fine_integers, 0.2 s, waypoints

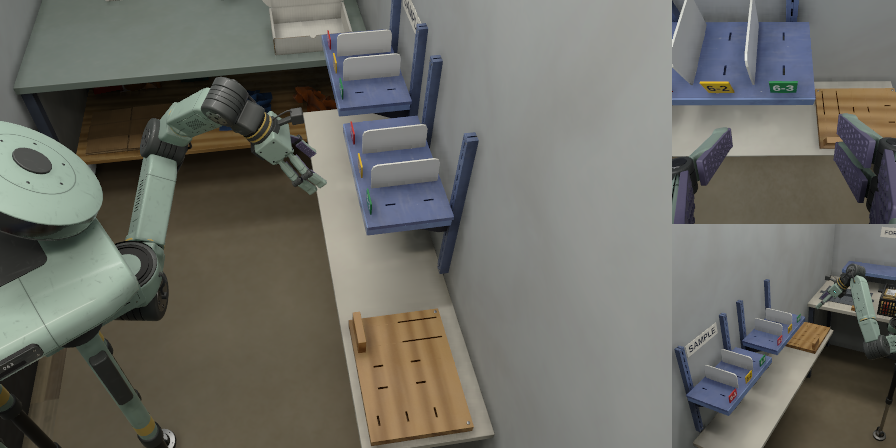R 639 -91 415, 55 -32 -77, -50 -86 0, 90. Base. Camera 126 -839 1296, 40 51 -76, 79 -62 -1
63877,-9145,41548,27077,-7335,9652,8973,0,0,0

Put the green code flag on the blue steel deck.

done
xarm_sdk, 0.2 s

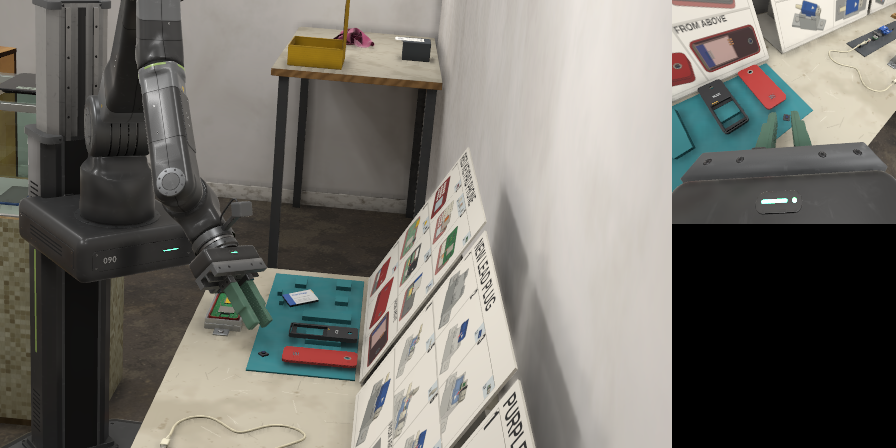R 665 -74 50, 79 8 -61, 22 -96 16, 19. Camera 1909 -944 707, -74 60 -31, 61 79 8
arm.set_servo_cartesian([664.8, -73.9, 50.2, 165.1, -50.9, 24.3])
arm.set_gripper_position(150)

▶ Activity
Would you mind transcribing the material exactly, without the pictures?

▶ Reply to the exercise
fine_integers, 0.2 s, waypoints

R 639 -91 415, 55 -32 -77, -50 -86 0, 90. Base. Camera 126 -839 1296, 40 51 -76, 79 -62 -1
63877,-9145,41548,27077,-7335,9652,8973,0,0,0

Put the green code flag on the blue steel deck.

done
xarm_sdk, 0.2 s

R 665 -74 50, 79 8 -61, 22 -96 16, 19. Camera 1909 -944 707, -74 60 -31, 61 79 8
arm.set_servo_cartesian([664.8, -73.9, 50.2, 165.1, -50.9, 24.3])
arm.set_gripper_position(150)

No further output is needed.